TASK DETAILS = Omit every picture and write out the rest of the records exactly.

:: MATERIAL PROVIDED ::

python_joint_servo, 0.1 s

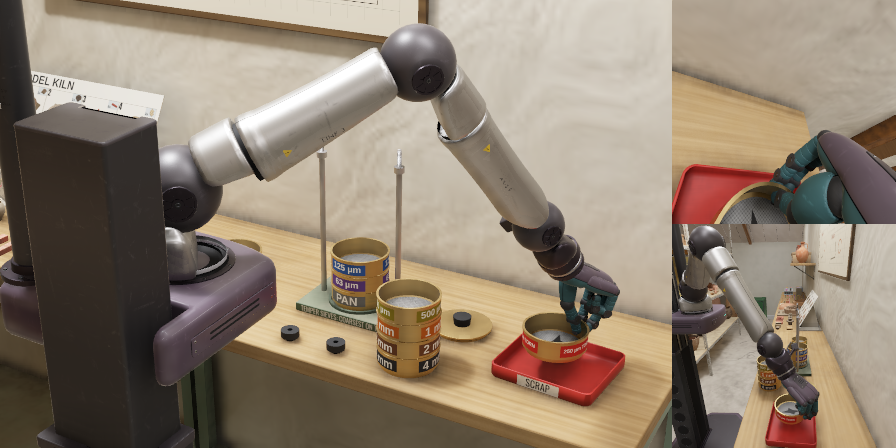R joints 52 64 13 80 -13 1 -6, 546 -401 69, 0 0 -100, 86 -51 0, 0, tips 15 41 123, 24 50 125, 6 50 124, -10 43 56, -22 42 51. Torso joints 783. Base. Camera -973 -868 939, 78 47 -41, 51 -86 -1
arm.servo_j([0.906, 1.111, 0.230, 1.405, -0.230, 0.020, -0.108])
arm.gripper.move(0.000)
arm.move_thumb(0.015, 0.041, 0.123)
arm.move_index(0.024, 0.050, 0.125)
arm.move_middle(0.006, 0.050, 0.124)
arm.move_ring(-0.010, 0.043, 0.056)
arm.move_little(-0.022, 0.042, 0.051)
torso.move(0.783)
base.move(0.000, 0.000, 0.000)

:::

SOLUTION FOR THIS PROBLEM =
python_joint_servo, 0.1 s

R joints 52 64 13 80 -13 1 -6, 546 -401 69, 0 0 -100, 86 -51 0, 0, tips 15 41 123, 24 50 125, 6 50 124, -10 43 56, -22 42 51. Torso joints 783. Base. Camera -973 -868 939, 78 47 -41, 51 -86 -1
arm.servo_j([0.906, 1.111, 0.230, 1.405, -0.230, 0.020, -0.108])
arm.gripper.move(0.000)
arm.move_thumb(0.015, 0.041, 0.123)
arm.move_index(0.024, 0.050, 0.125)
arm.move_middle(0.006, 0.050, 0.124)
arm.move_ring(-0.010, 0.043, 0.056)
arm.move_little(-0.022, 0.042, 0.051)
torso.move(0.783)
base.move(0.000, 0.000, 0.000)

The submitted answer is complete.